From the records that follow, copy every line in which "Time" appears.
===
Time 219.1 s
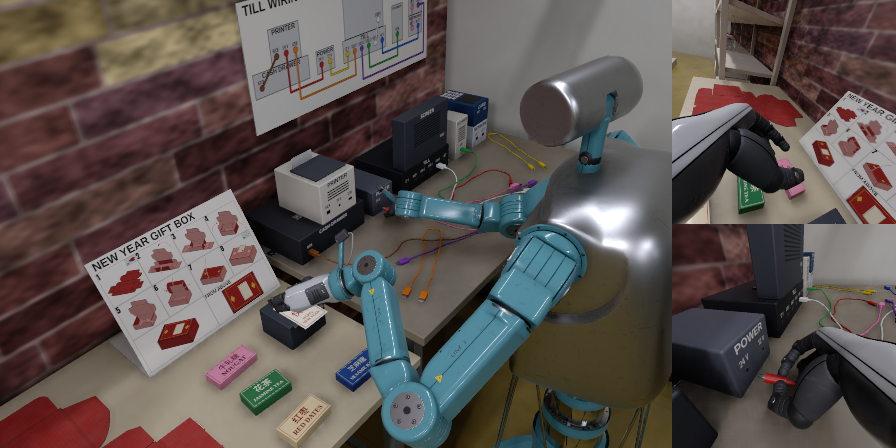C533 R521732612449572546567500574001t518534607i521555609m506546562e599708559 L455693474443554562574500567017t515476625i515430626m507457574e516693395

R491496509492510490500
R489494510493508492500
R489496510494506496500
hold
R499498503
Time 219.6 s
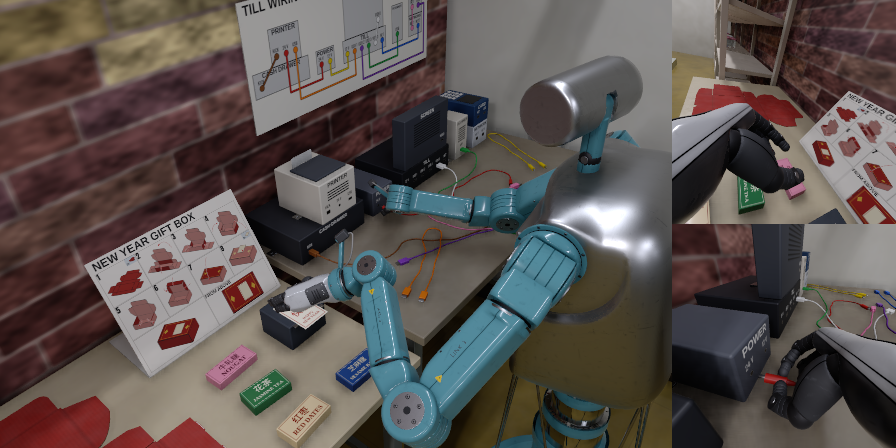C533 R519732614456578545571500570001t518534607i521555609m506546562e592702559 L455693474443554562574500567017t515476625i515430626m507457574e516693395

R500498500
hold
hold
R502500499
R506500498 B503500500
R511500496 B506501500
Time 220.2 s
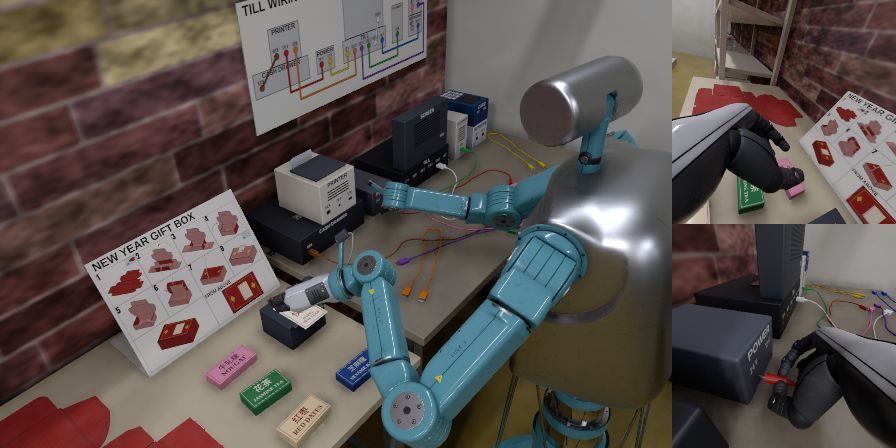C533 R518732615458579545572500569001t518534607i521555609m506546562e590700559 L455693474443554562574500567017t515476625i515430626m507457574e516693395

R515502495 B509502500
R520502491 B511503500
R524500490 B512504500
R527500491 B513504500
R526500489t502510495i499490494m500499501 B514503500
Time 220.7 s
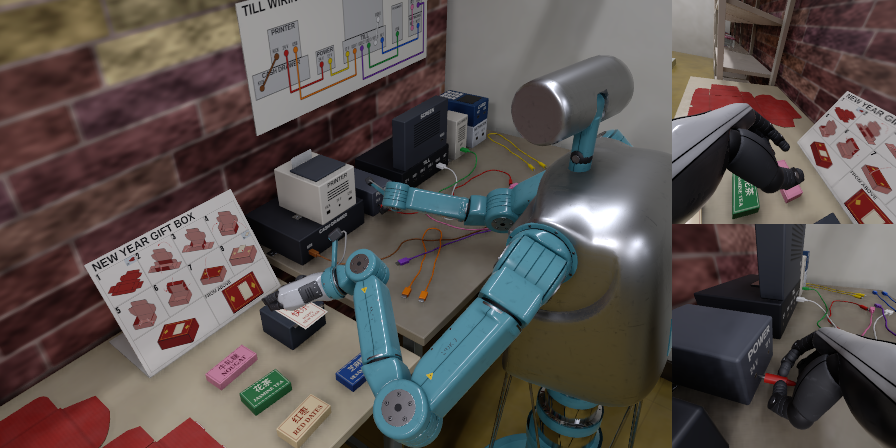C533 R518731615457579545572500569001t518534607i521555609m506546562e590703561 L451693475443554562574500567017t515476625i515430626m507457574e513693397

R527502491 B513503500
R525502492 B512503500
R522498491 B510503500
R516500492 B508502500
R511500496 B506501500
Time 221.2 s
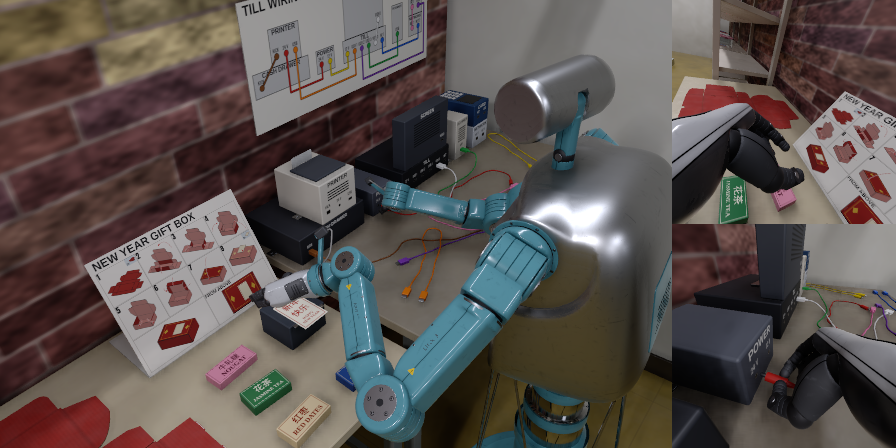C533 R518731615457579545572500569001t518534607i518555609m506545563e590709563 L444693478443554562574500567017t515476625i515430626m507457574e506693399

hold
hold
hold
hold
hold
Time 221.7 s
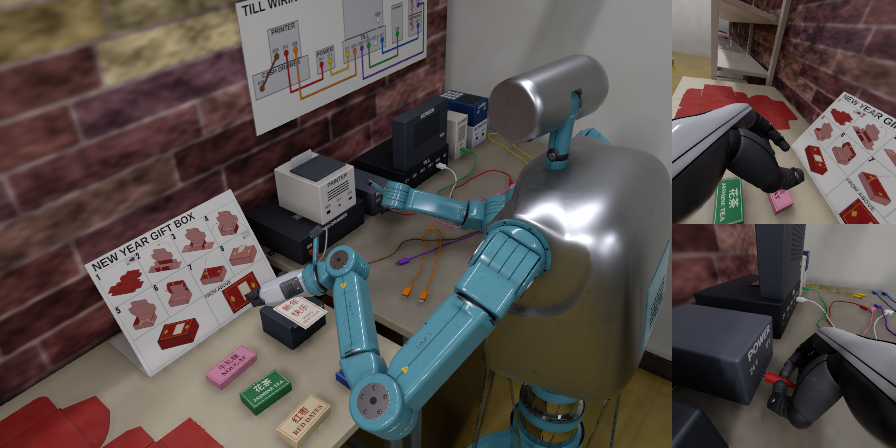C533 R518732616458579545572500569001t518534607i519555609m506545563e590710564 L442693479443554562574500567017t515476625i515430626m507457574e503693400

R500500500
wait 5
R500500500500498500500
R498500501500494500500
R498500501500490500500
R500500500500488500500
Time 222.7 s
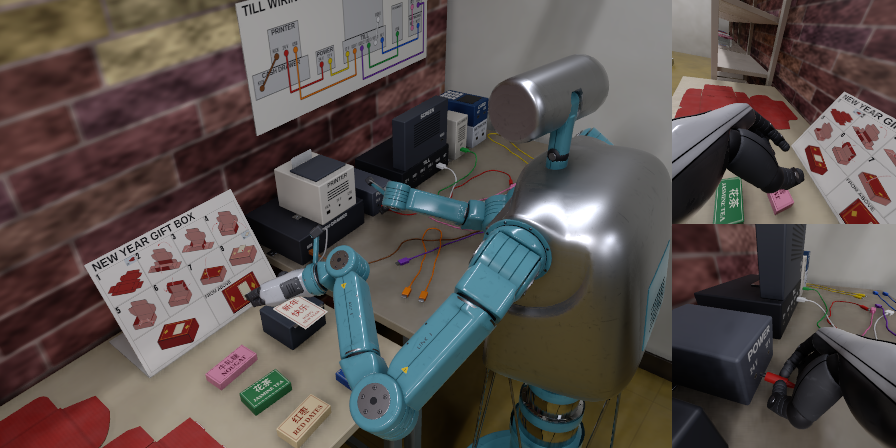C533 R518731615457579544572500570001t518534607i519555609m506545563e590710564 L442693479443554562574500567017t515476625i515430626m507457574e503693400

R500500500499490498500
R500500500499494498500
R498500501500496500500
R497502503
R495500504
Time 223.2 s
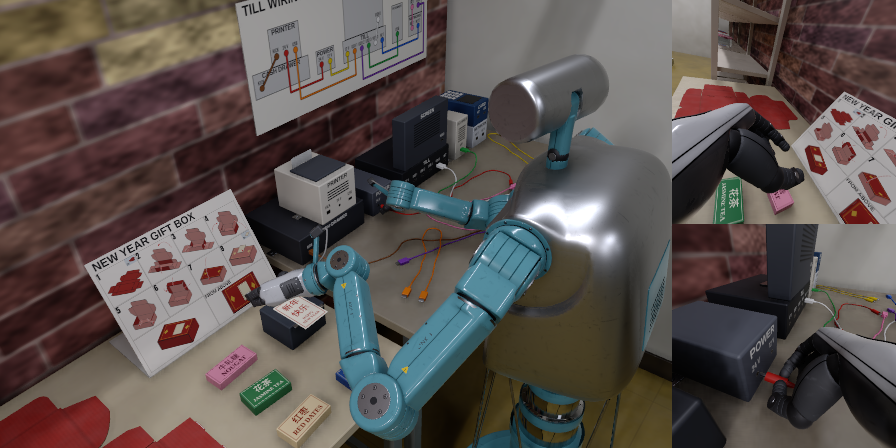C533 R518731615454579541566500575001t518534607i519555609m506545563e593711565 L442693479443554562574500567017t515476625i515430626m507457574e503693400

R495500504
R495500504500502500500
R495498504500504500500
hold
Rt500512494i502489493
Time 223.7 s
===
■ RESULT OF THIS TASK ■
Time 219.1 s
Time 219.6 s
Time 220.2 s
Time 220.7 s
Time 221.2 s
Time 221.7 s
Time 222.7 s
Time 223.2 s
Time 223.7 s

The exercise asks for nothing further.